3. Inside a transformer block: what changes, what doesn’t¶

A standard transformer block has two big sublayers:

Multi-head self-attention
Position-wise feedforward network (MLP)

Both obey the same structural rule:

Input shape = output shape = ([B, T, d_{\text{model}}])

Let’s zoom in.

3.1 Self-attention: the only place tokens talk to each other¶

Input: [ X \in \mathbb{R}^{B \times T \times d_{\text{model}}} ]

First, three learned linear maps:

[ Q = X W_Q,\quad K = X W_K,\quad V = X W_V ]

Each still has shape: [ [B, T, d_{\text{model}}] ]

Then reshaped into heads: [ [B, h, T, d_{\text{head}}] \quad\text{where}\quad d_{\text{head}} = d_{\text{model}} / h ]

Now the only moment where shape meaningfully changes:

[ \text{Attention scores: } QK^\top ;\Rightarrow; [B, h, T, T] ]

This is the “who attends to whom” matrix.

After softmax and weighting (V), everything collapses back to:

[ [B, T, d_{\text{model}}] ]

So attention temporarily creates a token–token interaction matrix, but it never leaves the block.

3.2 Feedforward network: no token mixing¶

The MLP is applied independently to each token:

[ \text{FFN}(x_t) = W_2 \sigma(W_1 x_t) ]

Shapes: [ [B, T, d_{\text{model}}] ;\rightarrow; [B, T, d_{\text{ff}}] ;\rightarrow; [B, T, d_{\text{model}}] ]

No cross-token interaction here. All mixing already happened in attention.

3.3 Residuals + normalization¶

Residual connections ensure:

[ \text{output} = X + \text{sublayer}(X) ]

This is why the shape must stay the same.
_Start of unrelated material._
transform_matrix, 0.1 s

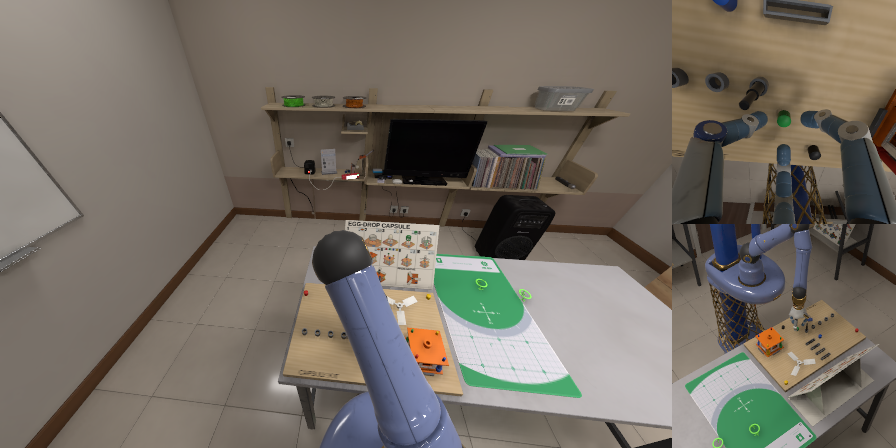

Transformers are iterative representation refiners.

4. Stacking layers: still the same shape¶

A transformer with (L) layers is just:

[ X^{(0)} \rightarrow X^{(1)} \rightarrow \dots \rightarrow X^{(L)} ]

Each (X^{(\ell)} \in \mathbb{R}^{B \times T \times d_{\text{model}}}).

So your abstraction:

output = transformer(tokens)

means:

“Each token has been rewritten (L) times using global context.”

Nothing more. Nothing less.

5. What is the output, conceptually?¶

This depends entirely on what you do next.

The transformer itself outputs: [ \text{hidden states} \in \mathbb{R}^{B \times T \times d_{\text{model}}} ]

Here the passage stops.